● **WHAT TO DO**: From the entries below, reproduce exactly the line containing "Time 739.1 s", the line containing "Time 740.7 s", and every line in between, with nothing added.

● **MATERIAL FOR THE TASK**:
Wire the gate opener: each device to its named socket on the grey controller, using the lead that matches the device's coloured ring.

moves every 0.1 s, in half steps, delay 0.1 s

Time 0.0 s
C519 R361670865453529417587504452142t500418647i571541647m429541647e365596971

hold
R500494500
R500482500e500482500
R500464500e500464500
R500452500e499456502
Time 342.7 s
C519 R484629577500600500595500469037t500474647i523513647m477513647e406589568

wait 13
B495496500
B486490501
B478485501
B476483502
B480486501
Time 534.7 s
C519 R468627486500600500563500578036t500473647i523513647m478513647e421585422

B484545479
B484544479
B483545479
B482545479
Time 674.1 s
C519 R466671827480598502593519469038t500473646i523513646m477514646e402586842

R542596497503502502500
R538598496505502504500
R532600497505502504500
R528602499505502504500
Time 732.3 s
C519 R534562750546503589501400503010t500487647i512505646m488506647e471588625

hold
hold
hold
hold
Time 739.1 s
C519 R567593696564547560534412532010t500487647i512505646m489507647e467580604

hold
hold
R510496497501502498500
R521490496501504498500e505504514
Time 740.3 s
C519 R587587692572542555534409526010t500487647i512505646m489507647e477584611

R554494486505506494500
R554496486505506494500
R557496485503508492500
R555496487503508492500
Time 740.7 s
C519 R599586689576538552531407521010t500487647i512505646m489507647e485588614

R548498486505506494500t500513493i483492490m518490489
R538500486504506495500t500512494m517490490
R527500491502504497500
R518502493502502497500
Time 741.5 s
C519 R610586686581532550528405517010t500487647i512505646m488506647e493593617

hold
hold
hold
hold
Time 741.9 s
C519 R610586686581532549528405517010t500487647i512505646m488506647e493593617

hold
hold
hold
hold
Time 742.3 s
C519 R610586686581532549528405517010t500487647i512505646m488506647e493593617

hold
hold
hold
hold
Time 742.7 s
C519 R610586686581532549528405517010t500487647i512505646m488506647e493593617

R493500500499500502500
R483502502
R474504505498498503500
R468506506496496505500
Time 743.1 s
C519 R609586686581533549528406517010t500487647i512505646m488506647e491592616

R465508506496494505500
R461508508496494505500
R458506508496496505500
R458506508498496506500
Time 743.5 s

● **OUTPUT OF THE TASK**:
Time 739.1 s
C519 R567593696564547560534412532010t500487647i512505646m489507647e467580604

hold
hold
R510496497501502498500
R521490496501504498500e505504514
Time 740.3 s
C519 R587587692572542555534409526010t500487647i512505646m489507647e477584611

R554494486505506494500
R554496486505506494500
R557496485503508492500
R555496487503508492500
Time 740.7 s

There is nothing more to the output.